Wednesday, November 02, 2005

Another Web 2.0 Definition

I don't really care for the "Web 2.0" nomenclature—although I suppose that most alternative neologisms (such as Read-Write Web) seem equally and painfully trendy and, thereby, hugely grating. Tim Bray argues against the very substance of the term. I'm not sure I go that far. It's equally simplistic to view the mainstream Internet explosion through the lens of the Web, but it also seems both accurate enough and useful as a way of distilling enormously complex trends. As I wrote about earlier, Kevin Kelly's article that anchors the Internet as most people think about it to the Netscape IPO seems "true."

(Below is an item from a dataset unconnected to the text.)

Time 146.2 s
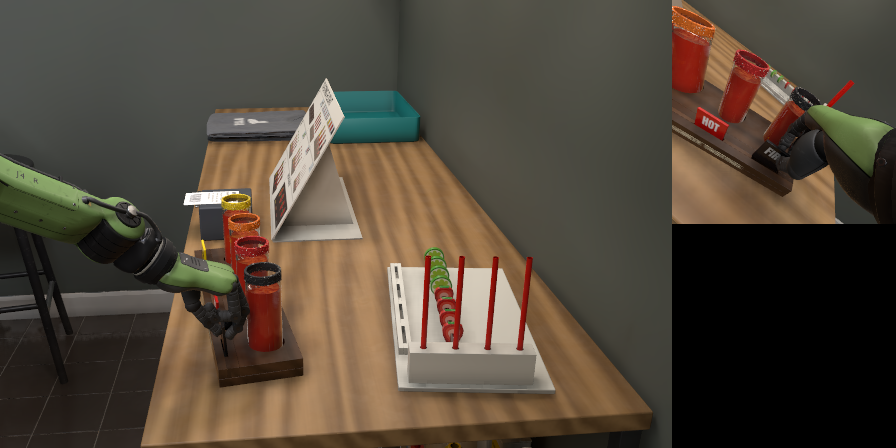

But if Web 2.0 is some generally common thing, even if its borders are fuzzy, what is that? Tim O'Reilly's Web2MemeMap is one such. (via Web As Platform from BEYONDVC). Let me suggest something simpler and more lighthearted for now. Try this on for size:

It's that collection of technologies and terms that 90 percent of the peopulation over the age of 20 has never heard of.

2 comments:

Anonymous said...

i am afraid you're showing your age buddy. kids under the age of 20 have never heard of web 2.0

they use services, but aren't thinking in the abstract. its us old bores talking about it. i hate to say it, but nicholas carr probably called it right when he called us elitist-hippie-boy-scouts

Gordon Haff said...

There's a lot of truth in your comment, James. As Hal Stern said at OSBC "To today's teenager, software as a service is how software's always been delivered." SaaS doesn't exactly equal Web 2.0 but it's how a lot of the Web 2.0 services are deliverd. (I would add, however, that a lot of teenagers are pretty familiar with the services like Flickr and RSS etc. which most older fogies have never heard of either individually or in the abstracted aggregate.)